New market data shows that the iPad and Android-powered slates may be taking a bigger bite of the PC market than expected.
The worldwide market for personal computers unexpectedly contracted for the first time in six quarters in the face of stiff competition from trendy tablet-style devices, according to new data from market watchers. The numbers confirm for the first time what many in the industry already suspected—that Apple's iPad and Google Android-powered tablets are seriously disrupting the Windows PC market.
Gartner said global PC sales declined 1.1% year over year in the first quarter, while IDC, which uses a different methodology, saw a falloff of 3.2%. Analysts at both firms said users' embrace of new, tablet-style devices was the major reason for the drop in PC sales.
"Weak demand for consumer PCs was the main inhibitor of growth," said Mikako Kitigawa, principal analyst at Gartner, in a statement. "Low prices for consumer PCs, which had long stimulated growth, no longer attracted buyers.

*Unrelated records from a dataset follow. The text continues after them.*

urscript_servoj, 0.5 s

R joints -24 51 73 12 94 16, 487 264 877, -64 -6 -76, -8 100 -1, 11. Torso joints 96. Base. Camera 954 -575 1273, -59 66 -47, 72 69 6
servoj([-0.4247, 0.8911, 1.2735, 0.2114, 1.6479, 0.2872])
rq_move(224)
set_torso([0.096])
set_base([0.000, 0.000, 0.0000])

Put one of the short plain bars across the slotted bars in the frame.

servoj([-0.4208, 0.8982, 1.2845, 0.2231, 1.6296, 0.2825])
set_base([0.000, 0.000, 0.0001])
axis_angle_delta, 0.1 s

Instead, consumers turned their attention to media tablets and other consumer electronics."
Fueling the PC market's decline is the fact that PCs have changed little in recent years, while tablets offer a sleek, portable form factor that provides an easy on ramp to what consumers use most: the Web, e-mail, and social media apps.
"Macroeconomic forces can explain some of the ebb and flow of the PC business, but the real question PC vendors have to think hard about is how to enable a compelling user experience that can justify spending on the added horsepower," said IDC senior research analyst Jay Chou, in a statement.

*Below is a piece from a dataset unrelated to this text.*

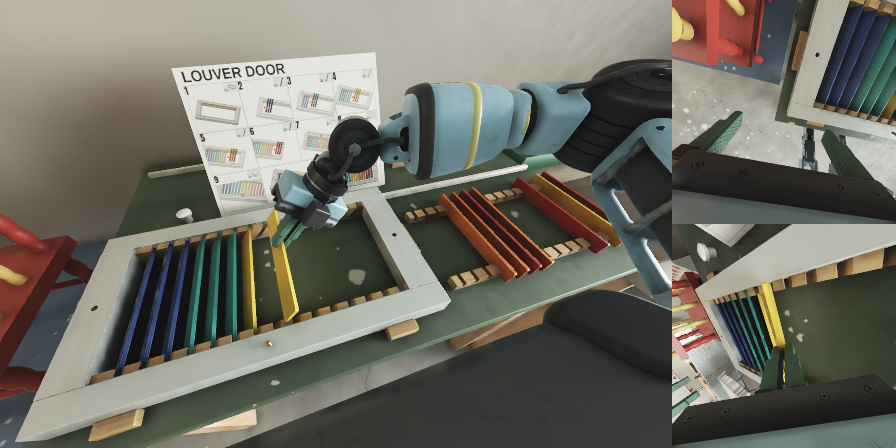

The news comes as a blow to traditional PC makers like Hewlett-Packard and Dell, and also to Windows developer Microsoft, which is scheduled to report first quarter earnings on April 28.

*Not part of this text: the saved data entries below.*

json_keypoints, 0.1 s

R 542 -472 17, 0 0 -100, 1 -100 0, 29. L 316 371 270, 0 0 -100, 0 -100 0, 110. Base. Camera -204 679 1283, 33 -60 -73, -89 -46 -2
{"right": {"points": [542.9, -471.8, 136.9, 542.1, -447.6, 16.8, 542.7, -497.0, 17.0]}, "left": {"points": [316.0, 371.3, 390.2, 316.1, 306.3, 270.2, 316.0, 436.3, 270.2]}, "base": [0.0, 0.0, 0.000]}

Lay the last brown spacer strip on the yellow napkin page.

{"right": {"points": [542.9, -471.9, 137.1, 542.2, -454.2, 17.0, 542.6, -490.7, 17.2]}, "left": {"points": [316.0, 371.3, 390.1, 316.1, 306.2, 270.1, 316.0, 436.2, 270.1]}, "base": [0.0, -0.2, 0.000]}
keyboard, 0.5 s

HP still leads the worldwide PC market with a share that stands at about 18%, but saw shipments decline 2.8% in the quarter according to IDC, or 3.4% according to Gartner. Number two player Dell, whose share stands at about 12%, saw a drop off of 1.8% or 2.2%, according to IDC and Gartner, respectively.
The only major vendors that saw shipments increase during the period were Asian manufacturers Lenovo and Toshiba, both of which took advantage of growth in the Asia-Pacific market.
On the plus side for Microsoft and its OEM partners is the fact that PC sales increased in the business computing market "steadily," according to Gartner. "Without the professional segment growth, the PC market could have experienced one of the worst declines in its recent history," Gartner said.
Still, the corporate IT market may only offer the Windows ecosystem temporary insulation from tablets. An increasing number of workers are bringing the devices they prefer to use at home to the office, and CIOs are backing the trend.
CIOs "are more willing to see that they don't need to supply and manage every device that employees use at work," said Gartner research VP David Willis, in a recent bulletin. "Consumerization is here to stay, and moving very fast. If you can think of an application for tablets, your competition may well be thinking in the same way—and acting on it. It is time to explore the use of media tablets in business."
Microsoft officials insist they have not given up on slates.
The Windows 8 family, which could be released any time between October 2011 and October 2012, will include a version that's engineered to run on UK-based ARM's mobile processors, which have become the chip of choice for tablet makers.
In the meantime, the PC market could face more declines as consumers and workers find more uses for tablets and as new models, such as RIM's PlayBook and the iPad 2, emerge.
"With the launch of the iPad 2 in February, more consumers either switched to buying an alternative device, or simply held back from buying PCs," said Gartner's Kitagawa.